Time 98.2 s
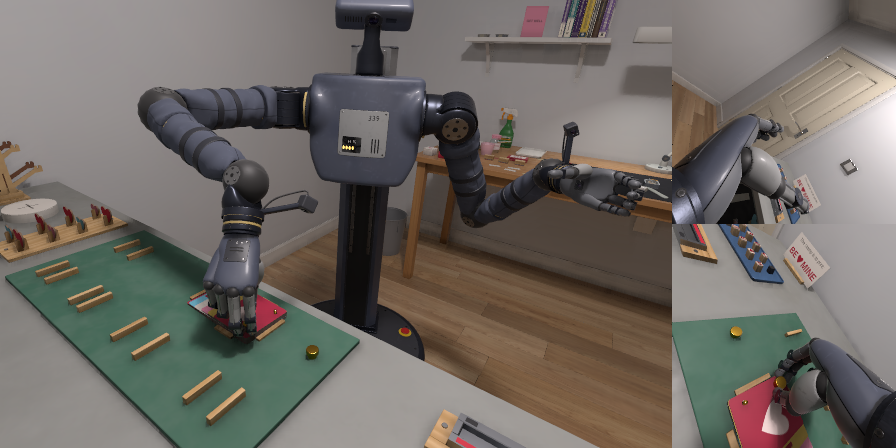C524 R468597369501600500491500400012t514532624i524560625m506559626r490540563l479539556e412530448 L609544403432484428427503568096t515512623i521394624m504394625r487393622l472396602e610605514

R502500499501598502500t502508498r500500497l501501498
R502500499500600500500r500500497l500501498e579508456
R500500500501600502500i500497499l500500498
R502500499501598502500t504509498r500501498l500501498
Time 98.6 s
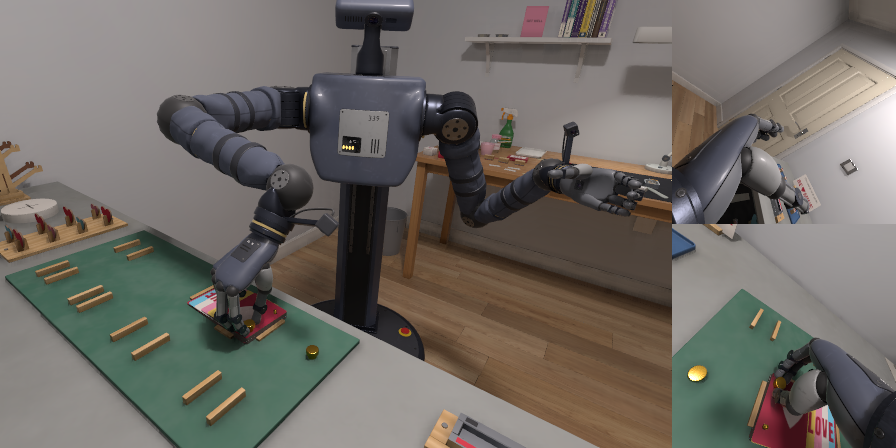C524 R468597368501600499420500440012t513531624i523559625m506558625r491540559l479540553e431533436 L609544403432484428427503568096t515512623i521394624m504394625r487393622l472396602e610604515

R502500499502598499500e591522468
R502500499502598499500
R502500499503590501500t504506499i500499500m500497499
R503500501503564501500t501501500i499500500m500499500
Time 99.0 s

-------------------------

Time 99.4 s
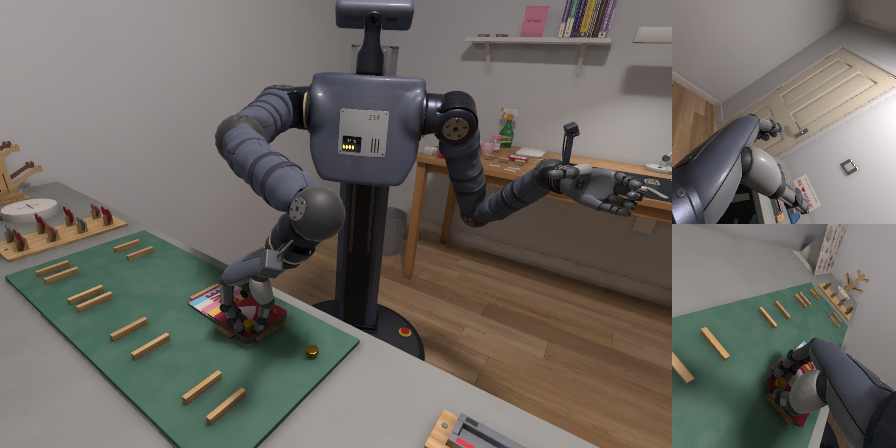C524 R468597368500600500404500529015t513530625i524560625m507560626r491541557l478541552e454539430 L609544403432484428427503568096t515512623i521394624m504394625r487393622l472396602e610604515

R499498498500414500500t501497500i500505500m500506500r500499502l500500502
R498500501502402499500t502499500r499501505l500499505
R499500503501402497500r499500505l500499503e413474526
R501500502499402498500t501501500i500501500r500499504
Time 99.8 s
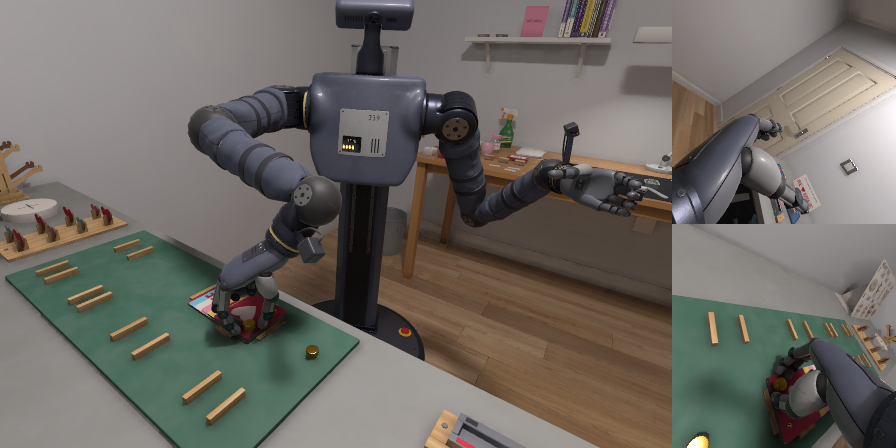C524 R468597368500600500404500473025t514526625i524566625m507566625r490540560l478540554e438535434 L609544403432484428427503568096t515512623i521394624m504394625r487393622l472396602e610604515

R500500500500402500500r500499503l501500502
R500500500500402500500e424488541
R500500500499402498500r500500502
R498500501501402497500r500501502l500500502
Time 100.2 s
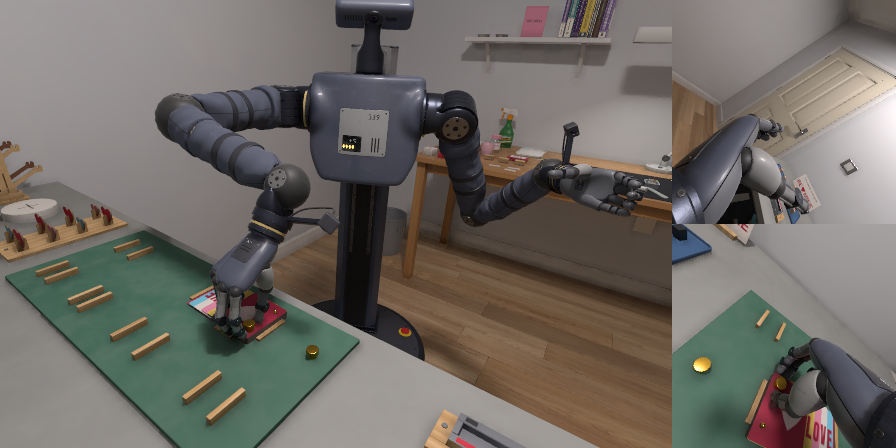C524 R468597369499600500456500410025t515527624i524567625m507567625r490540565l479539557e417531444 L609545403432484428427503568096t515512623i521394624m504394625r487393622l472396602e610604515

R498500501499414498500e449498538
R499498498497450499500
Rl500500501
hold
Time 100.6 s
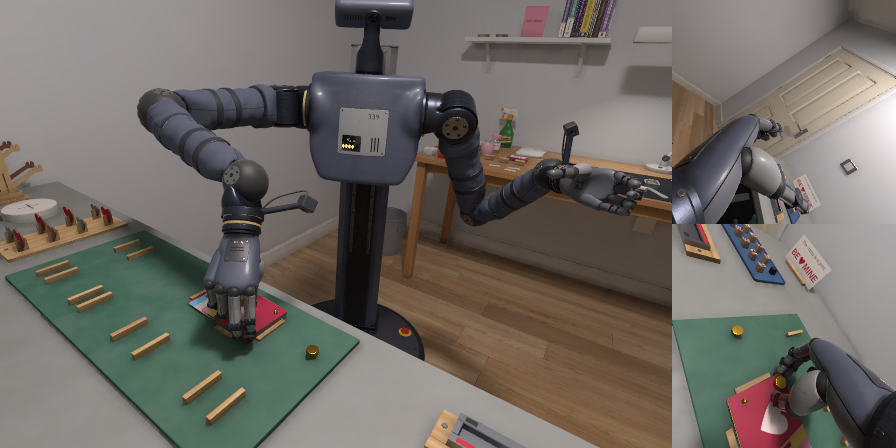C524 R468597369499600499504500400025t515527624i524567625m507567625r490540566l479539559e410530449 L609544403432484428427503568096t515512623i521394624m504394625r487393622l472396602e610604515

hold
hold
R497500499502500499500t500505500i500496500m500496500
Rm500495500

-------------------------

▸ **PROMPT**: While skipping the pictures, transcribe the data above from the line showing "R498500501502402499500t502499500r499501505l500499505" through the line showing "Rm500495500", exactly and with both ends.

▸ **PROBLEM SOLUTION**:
R498500501502402499500t502499500r499501505l500499505
R499500503501402497500r499500505l500499503e413474526
R501500502499402498500t501501500i500501500r500499504
Time 99.8 s
C524 R468597368500600500404500473025t514526625i524566625m507566625r490540560l478540554e438535434 L609544403432484428427503568096t515512623i521394624m504394625r487393622l472396602e610604515

R500500500500402500500r500499503l501500502
R500500500500402500500e424488541
R500500500499402498500r500500502
R498500501501402497500r500501502l500500502
Time 100.2 s
C524 R468597369499600500456500410025t515527624i524567625m507567625r490540565l479539557e417531444 L609545403432484428427503568096t515512623i521394624m504394625r487393622l472396602e610604515

R498500501499414498500e449498538
R499498498497450499500
Rl500500501
hold
Time 100.6 s
C524 R468597369499600499504500400025t515527624i524567625m507567625r490540566l479539559e410530449 L609544403432484428427503568096t515512623i521394624m504394625r487393622l472396602e610604515

hold
hold
R497500499502500499500t500505500i500496500m500496500
Rm500495500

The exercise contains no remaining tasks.